The code in the last post of @OldAccountFJShen didn't worked for me, I got only one frame, the depth. Then I fixed the time argument to be the same values as the fps (for me its 30) in that peace of code:

double(idx * that_should_be_fps)

color_sensor.on_video_frame({(void*) color_image.data, // Frame pixels from capture API
                                     [](void*) {}, // Custom deleter (if required)
                                     3 * 1280, 3, // Stride and Bytes-per-pixel
                                     double(idx * 30), RS2_TIMESTAMP_DOMAIN_SYSTEM_TIME,
                                     idx, // Timestamp, Frame# for potential sync services
                                     color_stream});
depth_sensor.on_video_frame({(void*) depth_image.data, // Frame pixels from capture API
                             [](void*) {}, // Custom deleter (if required)
                             2 * 1280, 2, // Stride and Bytes-per-pixel
                             double(idx * 30), RS2_TIMESTAMP_DOMAIN_SYSTEM_TIME,
                             idx, // Timestamp, Frame# for potential sync services
                             depth_stream});

And I got 2 frames and the align operation gave me the black depth images as a result, similarly to what @OldAccountFJShen showed in his matlab screenshot.

depth_sensor.add_read_only_option(RS2_OPTION_STEREO_BASELINE, depthUnits); this line is already appears in the code, but I wonder is it correct due to the fact that I also needed to fix the above parameter.

@OldAccountFJShen, can you please check if it is ? I hoped that this idea to sue software-device for alignment will work for me too. In addition could you post the matlab code with the code that does the matching of depth to color that you used ? Just so that be another solution, if this will not work, although I hope you just posted the wrong code or something, thank you in advance.

ilyak93 commented 2 years ago

@RealSenseSupport, can you please check why this isn't working anymore ? It worked in SDK 2.34 Just checked it out again on that SDK, works great there. That way of alignment is an valuable asset, I hope you will make it work again on your newest SDK's versions. Me best regards.

@jb455, maybe you can notice the code changes that led to this code not be working anymore ? It seemed at a time that you were qualified and sharp enough to came out with this exact solution of setting the stereo_baseline thing.

ilyak93 commented 2 years ago

@MartyG-RealSense, another interesting question, can I use realsense software_device as in this example but with frames from other cameras (not real sense at all), suppose real sense with thermal camera, where the resolutions are different but I know the intrinsics and extrinsics from calibration ?

Will it work for frames different resolutions, for example real sense 1280 x 720 and other camera of 640 x 512 ?

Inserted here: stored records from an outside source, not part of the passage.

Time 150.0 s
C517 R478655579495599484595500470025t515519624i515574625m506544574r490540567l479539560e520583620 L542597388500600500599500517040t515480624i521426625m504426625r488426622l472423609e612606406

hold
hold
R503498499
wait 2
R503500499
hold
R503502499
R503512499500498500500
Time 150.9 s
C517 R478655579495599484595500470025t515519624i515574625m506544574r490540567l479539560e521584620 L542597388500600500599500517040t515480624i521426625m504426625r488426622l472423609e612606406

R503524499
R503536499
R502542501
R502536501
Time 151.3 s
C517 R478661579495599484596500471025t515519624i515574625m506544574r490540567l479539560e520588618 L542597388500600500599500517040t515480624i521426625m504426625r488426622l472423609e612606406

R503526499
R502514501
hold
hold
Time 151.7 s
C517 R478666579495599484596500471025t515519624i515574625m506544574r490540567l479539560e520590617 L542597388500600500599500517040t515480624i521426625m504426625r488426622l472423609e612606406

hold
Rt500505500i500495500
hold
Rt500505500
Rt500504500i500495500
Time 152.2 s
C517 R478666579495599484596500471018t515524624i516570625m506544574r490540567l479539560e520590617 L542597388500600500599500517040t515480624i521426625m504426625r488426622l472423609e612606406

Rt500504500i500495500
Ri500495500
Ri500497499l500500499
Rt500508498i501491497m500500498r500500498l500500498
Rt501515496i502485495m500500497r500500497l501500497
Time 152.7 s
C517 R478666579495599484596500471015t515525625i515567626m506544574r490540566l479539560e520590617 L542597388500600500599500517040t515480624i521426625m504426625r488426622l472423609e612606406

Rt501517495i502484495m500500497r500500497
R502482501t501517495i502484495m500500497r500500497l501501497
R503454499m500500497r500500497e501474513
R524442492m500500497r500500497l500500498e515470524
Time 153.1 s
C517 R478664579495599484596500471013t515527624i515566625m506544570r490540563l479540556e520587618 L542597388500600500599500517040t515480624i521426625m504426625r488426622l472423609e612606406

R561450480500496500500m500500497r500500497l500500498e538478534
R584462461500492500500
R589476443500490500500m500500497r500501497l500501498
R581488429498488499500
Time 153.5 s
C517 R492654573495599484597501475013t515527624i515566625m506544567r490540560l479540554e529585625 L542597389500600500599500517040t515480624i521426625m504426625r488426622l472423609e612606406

MartyG-RealSense commented 2 years ago

My understanding is that you could use RGB color data from non-RealSense cameras in software_device if you feed the frames into OpenCV first, as mentioned in point 3 of advice provided by a RealSense team member at https://github.com/IntelRealSense/librealsense/issues/2249#issuecomment-413492867

There was also a discussion - unrelated to software_device - at https://github.com/IntelRealSense/librealsense/issues/6801 about performing hardware sync between a RealSense camera and a Flir camera.

https://github.com/IntelRealSense/librealsense/issues/4202 and https://github.com/IntelRealSense/librealsense/issues/10067 discuss performing alignment between data from RealSense and non-RealSense cameras with software_device and how the differences between the sources are adjusted for.

In https://github.com/IntelRealSense/librealsense/issues/4202 a D410 RealSense camera (which would have a maximum depth resolution of 1280x720 and has no RGB sensor) was being aligned with a 4K RGB resolution non-RealSense camera.

ilyak93 commented 2 years ago

@MartyG-RealSense, thank you very much, I'll investigate the issue.

ndaley7 commented 5 months ago

rs_option.h :https://github.com/IntelRealSense/librealsense/issues/6522#issuecomment-641027578

As mentioned here: https://github.com/IntelRealSense/librealsense/issues/6522#issuecomment-1052598247

It does not seem like this solution works as of 2.49. I'm going to try the software device example and see if that is functioning correctly.